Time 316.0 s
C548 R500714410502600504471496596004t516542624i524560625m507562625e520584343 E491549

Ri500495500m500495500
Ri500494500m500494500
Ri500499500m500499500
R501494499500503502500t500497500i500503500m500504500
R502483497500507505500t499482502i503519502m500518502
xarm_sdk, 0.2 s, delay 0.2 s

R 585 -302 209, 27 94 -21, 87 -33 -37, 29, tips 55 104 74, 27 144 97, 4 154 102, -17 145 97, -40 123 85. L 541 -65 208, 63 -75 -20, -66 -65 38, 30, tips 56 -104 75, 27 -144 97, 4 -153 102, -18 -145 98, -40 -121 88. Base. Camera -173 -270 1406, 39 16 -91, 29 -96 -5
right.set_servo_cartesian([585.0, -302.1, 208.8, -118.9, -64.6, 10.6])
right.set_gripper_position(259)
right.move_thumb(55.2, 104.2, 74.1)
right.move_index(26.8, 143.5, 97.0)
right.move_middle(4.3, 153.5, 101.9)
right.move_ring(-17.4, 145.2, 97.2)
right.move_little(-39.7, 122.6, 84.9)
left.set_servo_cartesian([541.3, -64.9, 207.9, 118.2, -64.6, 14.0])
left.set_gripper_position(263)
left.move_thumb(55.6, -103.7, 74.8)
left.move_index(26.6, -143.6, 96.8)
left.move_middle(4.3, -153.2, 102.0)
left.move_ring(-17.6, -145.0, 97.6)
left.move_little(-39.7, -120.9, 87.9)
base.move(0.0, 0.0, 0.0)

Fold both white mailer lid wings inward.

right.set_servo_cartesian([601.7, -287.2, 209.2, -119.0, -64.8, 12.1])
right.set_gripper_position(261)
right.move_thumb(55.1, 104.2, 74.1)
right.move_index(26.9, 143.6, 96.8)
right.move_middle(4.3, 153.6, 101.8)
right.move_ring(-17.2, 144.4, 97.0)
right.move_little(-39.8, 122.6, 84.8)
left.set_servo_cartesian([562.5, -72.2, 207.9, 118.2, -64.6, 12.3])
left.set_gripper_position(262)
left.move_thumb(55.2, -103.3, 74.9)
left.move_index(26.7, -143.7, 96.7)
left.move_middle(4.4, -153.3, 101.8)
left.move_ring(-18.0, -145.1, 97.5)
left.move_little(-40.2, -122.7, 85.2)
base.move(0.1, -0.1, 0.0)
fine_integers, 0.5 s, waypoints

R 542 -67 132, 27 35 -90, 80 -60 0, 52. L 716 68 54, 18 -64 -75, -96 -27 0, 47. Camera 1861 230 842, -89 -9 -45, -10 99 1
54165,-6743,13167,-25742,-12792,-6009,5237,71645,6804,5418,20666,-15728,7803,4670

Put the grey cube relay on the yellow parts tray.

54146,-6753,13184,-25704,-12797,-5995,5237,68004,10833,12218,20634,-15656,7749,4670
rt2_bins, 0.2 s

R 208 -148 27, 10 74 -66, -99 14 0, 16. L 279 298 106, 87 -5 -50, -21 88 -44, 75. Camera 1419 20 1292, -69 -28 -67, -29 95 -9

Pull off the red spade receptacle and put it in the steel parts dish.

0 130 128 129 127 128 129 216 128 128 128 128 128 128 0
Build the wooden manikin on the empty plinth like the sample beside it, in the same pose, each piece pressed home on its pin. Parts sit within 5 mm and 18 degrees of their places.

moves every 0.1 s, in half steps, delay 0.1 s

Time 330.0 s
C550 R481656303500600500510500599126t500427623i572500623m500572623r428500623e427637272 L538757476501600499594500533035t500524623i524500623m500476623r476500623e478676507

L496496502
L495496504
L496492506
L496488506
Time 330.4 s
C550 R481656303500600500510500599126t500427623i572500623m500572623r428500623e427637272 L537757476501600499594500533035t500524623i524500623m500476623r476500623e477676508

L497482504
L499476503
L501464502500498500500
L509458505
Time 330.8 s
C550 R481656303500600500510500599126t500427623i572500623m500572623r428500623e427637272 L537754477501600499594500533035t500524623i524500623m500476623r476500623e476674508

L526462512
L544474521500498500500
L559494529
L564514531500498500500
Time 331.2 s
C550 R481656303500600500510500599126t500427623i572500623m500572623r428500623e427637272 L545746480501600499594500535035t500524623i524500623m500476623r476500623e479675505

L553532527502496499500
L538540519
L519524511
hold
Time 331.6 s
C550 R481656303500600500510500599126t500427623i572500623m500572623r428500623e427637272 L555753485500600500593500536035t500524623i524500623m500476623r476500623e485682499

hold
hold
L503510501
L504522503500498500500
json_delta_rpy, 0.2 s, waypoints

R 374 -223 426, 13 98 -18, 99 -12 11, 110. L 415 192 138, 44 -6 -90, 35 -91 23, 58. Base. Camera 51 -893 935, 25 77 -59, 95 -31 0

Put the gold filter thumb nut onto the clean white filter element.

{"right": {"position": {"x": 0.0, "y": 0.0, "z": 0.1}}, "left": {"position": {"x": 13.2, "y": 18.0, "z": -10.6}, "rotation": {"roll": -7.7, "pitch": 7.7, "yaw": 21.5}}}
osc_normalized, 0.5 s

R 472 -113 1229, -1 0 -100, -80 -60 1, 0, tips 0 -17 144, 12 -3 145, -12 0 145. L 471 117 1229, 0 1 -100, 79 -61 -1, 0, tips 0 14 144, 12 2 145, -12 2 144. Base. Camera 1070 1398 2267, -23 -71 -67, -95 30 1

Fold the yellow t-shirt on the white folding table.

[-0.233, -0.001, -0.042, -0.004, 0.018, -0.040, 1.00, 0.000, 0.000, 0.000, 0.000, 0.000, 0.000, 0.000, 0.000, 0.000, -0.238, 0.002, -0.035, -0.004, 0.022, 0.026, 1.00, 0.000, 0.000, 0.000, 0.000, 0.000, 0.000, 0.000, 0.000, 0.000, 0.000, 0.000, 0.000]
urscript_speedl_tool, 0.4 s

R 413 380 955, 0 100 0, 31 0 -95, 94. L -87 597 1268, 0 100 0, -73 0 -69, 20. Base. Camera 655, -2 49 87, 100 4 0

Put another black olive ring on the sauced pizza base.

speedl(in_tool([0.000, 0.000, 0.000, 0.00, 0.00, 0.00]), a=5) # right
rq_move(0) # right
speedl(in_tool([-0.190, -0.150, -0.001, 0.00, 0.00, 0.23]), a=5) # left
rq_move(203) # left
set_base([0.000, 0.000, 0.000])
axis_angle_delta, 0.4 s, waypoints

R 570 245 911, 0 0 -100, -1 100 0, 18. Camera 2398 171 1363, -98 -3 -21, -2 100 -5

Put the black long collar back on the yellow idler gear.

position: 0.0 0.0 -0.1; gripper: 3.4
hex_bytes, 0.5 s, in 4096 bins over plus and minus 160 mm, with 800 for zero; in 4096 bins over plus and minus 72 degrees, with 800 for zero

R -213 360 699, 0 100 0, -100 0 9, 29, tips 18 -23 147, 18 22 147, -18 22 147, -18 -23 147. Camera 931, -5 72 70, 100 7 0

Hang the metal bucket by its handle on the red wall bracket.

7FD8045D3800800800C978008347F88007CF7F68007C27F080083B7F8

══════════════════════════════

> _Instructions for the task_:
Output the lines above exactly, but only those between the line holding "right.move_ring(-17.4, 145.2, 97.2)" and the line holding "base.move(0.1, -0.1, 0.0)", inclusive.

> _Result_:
right.move_ring(-17.4, 145.2, 97.2)
right.move_little(-39.7, 122.6, 84.9)
left.set_servo_cartesian([541.3, -64.9, 207.9, 118.2, -64.6, 14.0])
left.set_gripper_position(263)
left.move_thumb(55.6, -103.7, 74.8)
left.move_index(26.6, -143.6, 96.8)
left.move_middle(4.3, -153.2, 102.0)
left.move_ring(-17.6, -145.0, 97.6)
left.move_little(-39.7, -120.9, 87.9)
base.move(0.0, 0.0, 0.0)

Fold both white mailer lid wings inward.

right.set_servo_cartesian([601.7, -287.2, 209.2, -119.0, -64.8, 12.1])
right.set_gripper_position(261)
right.move_thumb(55.1, 104.2, 74.1)
right.move_index(26.9, 143.6, 96.8)
right.move_middle(4.3, 153.6, 101.8)
right.move_ring(-17.2, 144.4, 97.0)
right.move_little(-39.8, 122.6, 84.8)
left.set_servo_cartesian([562.5, -72.2, 207.9, 118.2, -64.6, 12.3])
left.set_gripper_position(262)
left.move_thumb(55.2, -103.3, 74.9)
left.move_index(26.7, -143.7, 96.7)
left.move_middle(4.4, -153.3, 101.8)
left.move_ring(-18.0, -145.1, 97.5)
left.move_little(-40.2, -122.7, 85.2)
base.move(0.1, -0.1, 0.0)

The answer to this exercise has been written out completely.